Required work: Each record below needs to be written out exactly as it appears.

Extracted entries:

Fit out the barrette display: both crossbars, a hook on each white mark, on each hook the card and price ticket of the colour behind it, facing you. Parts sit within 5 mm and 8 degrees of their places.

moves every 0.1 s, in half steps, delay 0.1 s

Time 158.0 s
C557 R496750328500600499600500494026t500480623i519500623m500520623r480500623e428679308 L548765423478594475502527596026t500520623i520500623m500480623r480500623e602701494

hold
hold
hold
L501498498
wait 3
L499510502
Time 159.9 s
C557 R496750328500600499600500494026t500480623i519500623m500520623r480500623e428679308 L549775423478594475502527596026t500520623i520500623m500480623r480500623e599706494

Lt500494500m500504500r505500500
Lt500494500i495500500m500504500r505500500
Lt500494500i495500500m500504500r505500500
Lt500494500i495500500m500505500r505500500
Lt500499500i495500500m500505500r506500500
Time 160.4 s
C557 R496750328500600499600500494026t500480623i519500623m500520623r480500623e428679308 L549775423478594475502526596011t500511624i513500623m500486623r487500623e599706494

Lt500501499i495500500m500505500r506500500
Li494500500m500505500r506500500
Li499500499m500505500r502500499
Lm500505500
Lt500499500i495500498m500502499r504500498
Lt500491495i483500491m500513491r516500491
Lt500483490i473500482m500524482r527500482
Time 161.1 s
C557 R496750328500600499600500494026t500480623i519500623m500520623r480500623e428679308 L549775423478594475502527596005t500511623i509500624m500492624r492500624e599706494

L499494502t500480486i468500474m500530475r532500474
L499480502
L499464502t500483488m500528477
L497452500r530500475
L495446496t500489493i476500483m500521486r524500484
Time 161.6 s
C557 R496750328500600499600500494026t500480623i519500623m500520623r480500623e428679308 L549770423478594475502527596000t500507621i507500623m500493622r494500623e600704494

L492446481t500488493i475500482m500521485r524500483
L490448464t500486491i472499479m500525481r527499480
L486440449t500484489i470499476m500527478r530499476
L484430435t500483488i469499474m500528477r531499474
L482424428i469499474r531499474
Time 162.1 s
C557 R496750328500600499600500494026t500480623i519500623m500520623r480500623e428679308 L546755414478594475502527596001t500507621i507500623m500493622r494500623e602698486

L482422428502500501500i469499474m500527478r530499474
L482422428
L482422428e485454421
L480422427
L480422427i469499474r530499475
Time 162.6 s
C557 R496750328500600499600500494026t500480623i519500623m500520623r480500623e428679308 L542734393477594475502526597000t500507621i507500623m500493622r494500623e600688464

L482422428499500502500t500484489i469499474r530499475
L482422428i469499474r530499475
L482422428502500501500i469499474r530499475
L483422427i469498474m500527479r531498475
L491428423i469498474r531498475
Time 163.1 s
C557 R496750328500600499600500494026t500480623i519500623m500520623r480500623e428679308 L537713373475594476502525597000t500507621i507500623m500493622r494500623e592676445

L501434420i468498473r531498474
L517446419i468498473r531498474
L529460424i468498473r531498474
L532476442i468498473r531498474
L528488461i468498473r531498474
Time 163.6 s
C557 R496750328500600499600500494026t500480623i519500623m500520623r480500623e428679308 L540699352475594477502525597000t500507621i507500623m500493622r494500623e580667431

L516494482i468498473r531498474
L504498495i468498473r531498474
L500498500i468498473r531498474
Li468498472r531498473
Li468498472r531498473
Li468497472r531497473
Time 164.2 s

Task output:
Fit out the barrette display: both crossbars, a hook on each white mark, on each hook the card and price ticket of the colour behind it, facing you. Parts sit within 5 mm and 8 degrees of their places.

moves every 0.1 s, in half steps, delay 0.1 s

Time 158.0 s
C557 R496750328500600499600500494026t500480623i519500623m500520623r480500623e428679308 L548765423478594475502527596026t500520623i520500623m500480623r480500623e602701494

hold
hold
hold
L501498498
wait 3
L499510502
Time 159.9 s
C557 R496750328500600499600500494026t500480623i519500623m500520623r480500623e428679308 L549775423478594475502527596026t500520623i520500623m500480623r480500623e599706494

Lt500494500m500504500r505500500
Lt500494500i495500500m500504500r505500500
Lt500494500i495500500m500504500r505500500
Lt500494500i495500500m500505500r505500500
Lt500499500i495500500m500505500r506500500
Time 160.4 s
C557 R496750328500600499600500494026t500480623i519500623m500520623r480500623e428679308 L549775423478594475502526596011t500511624i513500623m500486623r487500623e599706494

Lt500501499i495500500m500505500r506500500
Li494500500m500505500r506500500
Li499500499m500505500r502500499
Lm500505500
Lt500499500i495500498m500502499r504500498
Lt500491495i483500491m500513491r516500491
Lt500483490i473500482m500524482r527500482
Time 161.1 s
C557 R496750328500600499600500494026t500480623i519500623m500520623r480500623e428679308 L549775423478594475502527596005t500511623i509500624m500492624r492500624e599706494

L499494502t500480486i468500474m500530475r532500474
L499480502
L499464502t500483488m500528477
L497452500r530500475
L495446496t500489493i476500483m500521486r524500484
Time 161.6 s
C557 R496750328500600499600500494026t500480623i519500623m500520623r480500623e428679308 L549770423478594475502527596000t500507621i507500623m500493622r494500623e600704494

L492446481t500488493i475500482m500521485r524500483
L490448464t500486491i472499479m500525481r527499480
L486440449t500484489i470499476m500527478r530499476
L484430435t500483488i469499474m500528477r531499474
L482424428i469499474r531499474
Time 162.1 s
C557 R496750328500600499600500494026t500480623i519500623m500520623r480500623e428679308 L546755414478594475502527596001t500507621i507500623m500493622r494500623e602698486

L482422428502500501500i469499474m500527478r530499474
L482422428
L482422428e485454421
L480422427
L480422427i469499474r530499475
Time 162.6 s
C557 R496750328500600499600500494026t500480623i519500623m500520623r480500623e428679308 L542734393477594475502526597000t500507621i507500623m500493622r494500623e600688464

L482422428499500502500t500484489i469499474r530499475
L482422428i469499474r530499475
L482422428502500501500i469499474r530499475
L483422427i469498474m500527479r531498475
L491428423i469498474r531498475
Time 163.1 s
C557 R496750328500600499600500494026t500480623i519500623m500520623r480500623e428679308 L537713373475594476502525597000t500507621i507500623m500493622r494500623e592676445

L501434420i468498473r531498474
L517446419i468498473r531498474
L529460424i468498473r531498474
L532476442i468498473r531498474
L528488461i468498473r531498474
Time 163.6 s
C557 R496750328500600499600500494026t500480623i519500623m500520623r480500623e428679308 L540699352475594477502525597000t500507621i507500623m500493622r494500623e580667431

L516494482i468498473r531498474
L504498495i468498473r531498474
L500498500i468498473r531498474
Li468498472r531498473
Li468498472r531498473
Li468497472r531497473
Time 164.2 s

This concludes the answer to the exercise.